Matt Grossmann: Are we learning anything about other autocracies from this conflict? I noticed that Turkey and Hungary, some autocratizing countries, have condemned the war, but maybe the overall international alignment is still autocracies more likely to defend others. Anything we could say about that?

Erica Frantz: It’s really tempting to say that there’s this club of autocracies, and they’re all on the same team. But the truth is we don’t really know that much about how these different regimes align with each other. In some instances, they seem to all be on the same page and against the West and liberal democracy. But in other instances, they don’t behave in predictable ways.

And I think at the core, these governments, like all governments, are going to do what’s in their own strategic interests and political interests. So if it’s in the regime’s interest for there to be global stability, then they’re going to be reluctant to embrace Putin’s action because it’s going to destabilize the world both in terms of the violence it creates, but also for the economic consequences. So if these leaders don’t see it as in their interest to support Putin’s venturism, then they’re going to have more of a muted response.

But we’re also seeing some interesting democracies not doing much. India is the one that comes to mind. So I think it’s these economic and political interests really outweigh everything else in terms of values and support for any one particular model of political rule.

The other thing that kind of is important to mention is that we also talk about China and Russia trying to export their model of authoritarianism, but there, the picture’s also pretty complicated because in some instances, particularly with China, the things that it’s exporting are in its financial interest.

So a lot of digital technologies, for example, that could be used to help other dictatorships model the Chinese form of authoritarianism, well, it’s in China’s interest to continue to sell these products because it helps them economically.

So it’s very tricky to disentangle motivations, and that’s why I’m somewhat reluctant to say that, okay, just because these two regimes are personalist, they’re going to be jumping on board with each other. Personalist leaders make for very unpredictable partners in general, so I think that it’s very difficult to say with any certainty that that would be what would be going on.

Matt Grossmann: So let’s dig into that a little bit more because people are seeing this as perhaps lessons for China and Taiwan. To what degree is China a personalist regime and what are the similarities and differences that might impact their relationship and the similarity of their actions?

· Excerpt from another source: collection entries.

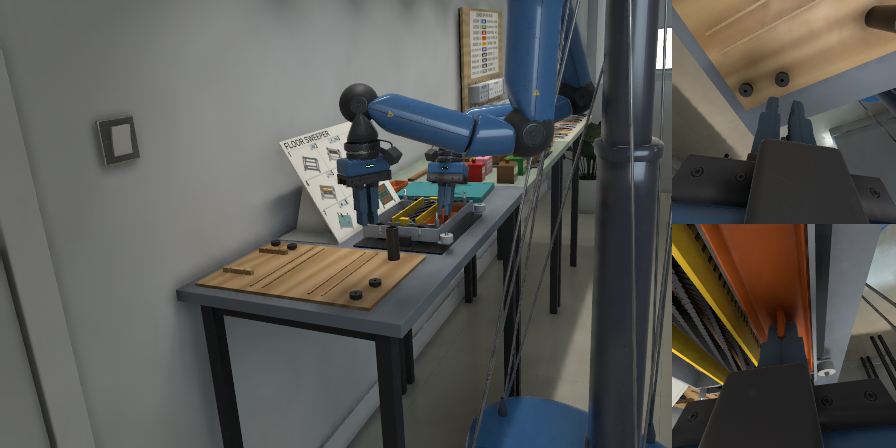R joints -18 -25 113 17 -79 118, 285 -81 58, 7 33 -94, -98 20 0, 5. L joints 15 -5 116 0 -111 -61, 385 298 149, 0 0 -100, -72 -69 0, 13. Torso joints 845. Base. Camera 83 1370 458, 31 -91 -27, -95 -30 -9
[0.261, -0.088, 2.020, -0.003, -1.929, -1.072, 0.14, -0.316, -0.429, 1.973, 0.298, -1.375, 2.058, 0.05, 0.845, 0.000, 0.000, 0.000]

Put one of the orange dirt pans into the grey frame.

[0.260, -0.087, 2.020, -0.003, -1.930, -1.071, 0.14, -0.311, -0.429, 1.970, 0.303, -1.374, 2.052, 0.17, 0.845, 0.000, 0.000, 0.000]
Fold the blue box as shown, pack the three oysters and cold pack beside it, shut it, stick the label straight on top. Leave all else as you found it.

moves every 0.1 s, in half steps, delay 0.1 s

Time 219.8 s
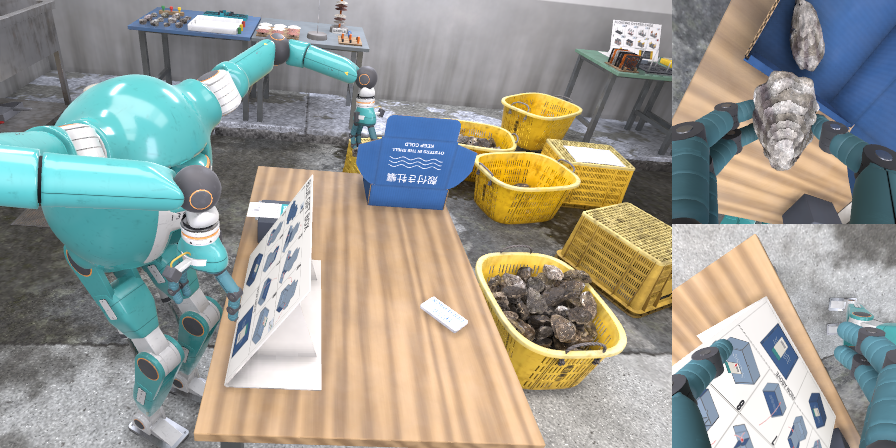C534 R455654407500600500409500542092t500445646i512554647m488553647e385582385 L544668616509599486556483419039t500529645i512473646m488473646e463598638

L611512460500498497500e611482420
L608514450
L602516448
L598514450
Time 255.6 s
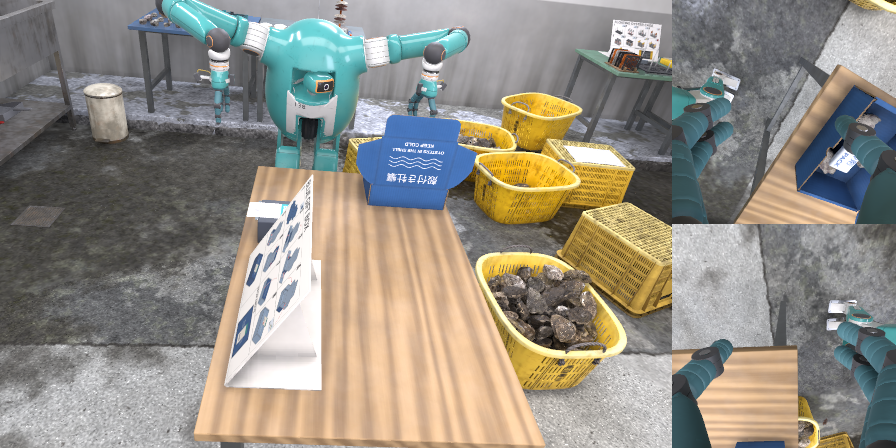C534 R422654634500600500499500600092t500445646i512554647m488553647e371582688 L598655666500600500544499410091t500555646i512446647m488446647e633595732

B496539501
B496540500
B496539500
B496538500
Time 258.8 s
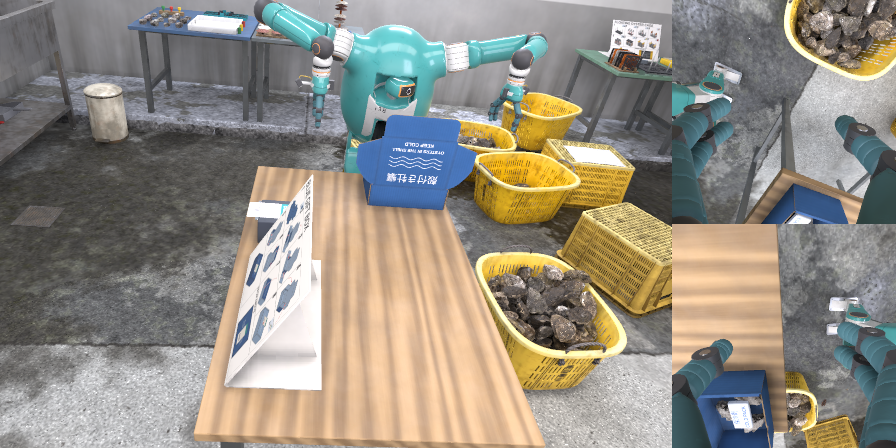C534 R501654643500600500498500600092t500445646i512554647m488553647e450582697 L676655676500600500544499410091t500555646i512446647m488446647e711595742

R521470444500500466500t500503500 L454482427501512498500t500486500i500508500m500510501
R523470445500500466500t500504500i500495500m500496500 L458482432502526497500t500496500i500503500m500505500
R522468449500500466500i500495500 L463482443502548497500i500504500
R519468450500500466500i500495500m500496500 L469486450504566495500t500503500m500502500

Erica Frantz: So China has traditionally been led by a dominant party since Mao and the Chinese Communist Party. And the overall model there has tended to be one of more collegial decision making. We don’t see leaders govern forever there. They tend to have a process of succession. Since Xi Jinping came to power, China has moved in a different direction and some would say has returned to the Mao era of governing style.

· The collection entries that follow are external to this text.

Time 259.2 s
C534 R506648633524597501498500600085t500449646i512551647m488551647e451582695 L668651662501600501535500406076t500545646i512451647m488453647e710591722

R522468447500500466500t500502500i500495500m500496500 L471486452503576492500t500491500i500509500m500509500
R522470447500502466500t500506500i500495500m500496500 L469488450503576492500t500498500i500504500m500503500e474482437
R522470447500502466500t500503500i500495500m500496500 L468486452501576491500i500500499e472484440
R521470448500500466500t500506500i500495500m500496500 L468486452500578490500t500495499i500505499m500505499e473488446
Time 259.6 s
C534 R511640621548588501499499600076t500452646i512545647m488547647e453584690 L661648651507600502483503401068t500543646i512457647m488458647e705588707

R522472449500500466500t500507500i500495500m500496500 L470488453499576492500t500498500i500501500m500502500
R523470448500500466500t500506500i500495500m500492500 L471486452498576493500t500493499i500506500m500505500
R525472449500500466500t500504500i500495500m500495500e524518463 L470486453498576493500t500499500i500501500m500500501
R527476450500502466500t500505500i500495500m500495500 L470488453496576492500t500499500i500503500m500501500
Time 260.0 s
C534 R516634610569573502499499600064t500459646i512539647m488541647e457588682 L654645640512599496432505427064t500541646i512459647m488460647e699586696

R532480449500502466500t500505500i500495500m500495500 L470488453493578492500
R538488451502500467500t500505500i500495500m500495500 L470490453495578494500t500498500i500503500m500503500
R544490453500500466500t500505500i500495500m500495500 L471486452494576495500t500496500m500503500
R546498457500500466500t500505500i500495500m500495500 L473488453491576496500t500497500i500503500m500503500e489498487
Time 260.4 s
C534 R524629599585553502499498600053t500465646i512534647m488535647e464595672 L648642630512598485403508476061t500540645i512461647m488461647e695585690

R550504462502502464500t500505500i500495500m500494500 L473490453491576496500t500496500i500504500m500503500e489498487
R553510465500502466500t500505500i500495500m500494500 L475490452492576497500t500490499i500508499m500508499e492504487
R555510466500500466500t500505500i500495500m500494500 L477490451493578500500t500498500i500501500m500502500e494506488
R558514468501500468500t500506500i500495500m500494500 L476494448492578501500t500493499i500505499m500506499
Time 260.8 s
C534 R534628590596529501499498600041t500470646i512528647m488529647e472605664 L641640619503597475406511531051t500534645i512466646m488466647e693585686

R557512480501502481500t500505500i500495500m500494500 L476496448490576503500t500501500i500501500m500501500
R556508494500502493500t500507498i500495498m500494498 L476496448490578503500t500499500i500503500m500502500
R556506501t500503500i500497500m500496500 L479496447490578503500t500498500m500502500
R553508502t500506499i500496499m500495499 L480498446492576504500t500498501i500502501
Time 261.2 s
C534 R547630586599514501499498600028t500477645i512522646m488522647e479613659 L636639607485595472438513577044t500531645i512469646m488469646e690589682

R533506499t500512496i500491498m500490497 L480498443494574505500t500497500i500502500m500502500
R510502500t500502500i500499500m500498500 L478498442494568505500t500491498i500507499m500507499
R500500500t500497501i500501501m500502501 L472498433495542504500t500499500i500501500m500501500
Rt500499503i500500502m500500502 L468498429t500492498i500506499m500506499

And consistent with the research, as power has grown more personalist under Xi Jinping, we’ve seen more repression, and we’ve also seen more foreign policy venturism. So all of the negatives that we typically associate with personalism, we’re starting to see signs of in China.

However, it’s important to note that the levels of personalism today in China do not compare to what we see in Putin’s Russia. So it is certainly the case that concentration of power has happened, but it’s not to the same degree as in some of these other truly personalist contexts.

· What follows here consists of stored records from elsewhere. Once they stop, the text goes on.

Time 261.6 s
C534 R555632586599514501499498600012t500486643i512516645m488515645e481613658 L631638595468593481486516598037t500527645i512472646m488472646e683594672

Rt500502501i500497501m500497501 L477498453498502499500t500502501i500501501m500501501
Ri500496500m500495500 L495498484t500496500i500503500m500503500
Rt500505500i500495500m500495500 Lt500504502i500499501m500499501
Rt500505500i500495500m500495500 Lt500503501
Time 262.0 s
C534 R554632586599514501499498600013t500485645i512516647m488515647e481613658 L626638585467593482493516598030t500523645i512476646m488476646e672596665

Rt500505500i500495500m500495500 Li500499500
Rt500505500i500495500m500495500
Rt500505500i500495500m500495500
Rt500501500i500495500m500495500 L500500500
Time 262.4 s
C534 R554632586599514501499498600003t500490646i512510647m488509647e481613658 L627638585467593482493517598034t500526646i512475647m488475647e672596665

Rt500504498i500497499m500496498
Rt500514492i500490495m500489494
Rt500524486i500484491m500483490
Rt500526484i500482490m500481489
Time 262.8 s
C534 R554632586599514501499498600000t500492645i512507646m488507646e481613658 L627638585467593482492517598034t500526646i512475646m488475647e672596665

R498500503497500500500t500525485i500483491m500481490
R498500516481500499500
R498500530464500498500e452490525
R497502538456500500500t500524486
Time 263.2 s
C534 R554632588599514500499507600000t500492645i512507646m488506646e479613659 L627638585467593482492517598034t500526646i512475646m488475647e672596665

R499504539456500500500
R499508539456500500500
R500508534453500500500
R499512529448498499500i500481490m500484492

So the positive there is that the evidence suggests that we would see more predictable behavior coming out of the PRC than in more of a concentrated Putin-esque type of situation, which means that there should be a greater opportunity for predictable decision making.

And looking to China’s posturing to towards Taiwan, we would expect that there might be some learning happening here that these sorts of foreign policy decisions that sacrifice the integrity of these locations would be met with a harsh response.

Now, to be clear, if China were to grow more aggressive in its positioning toward Taiwan, I don’t think it would even come close to the sorts of aggression we’ve seen with Russia towards Ukraine. And really, it was the brazenness of this decision that led to this huge backlash and international sanctioning.

So we have to be careful in terms of the types of foreign policy venturism we would be looking at. In general, though, my sense is that this is a pivotal moment for global politics in that all the world’s watching. And everyone wants to know, if a dictator behaves in this way, what’s going to happen?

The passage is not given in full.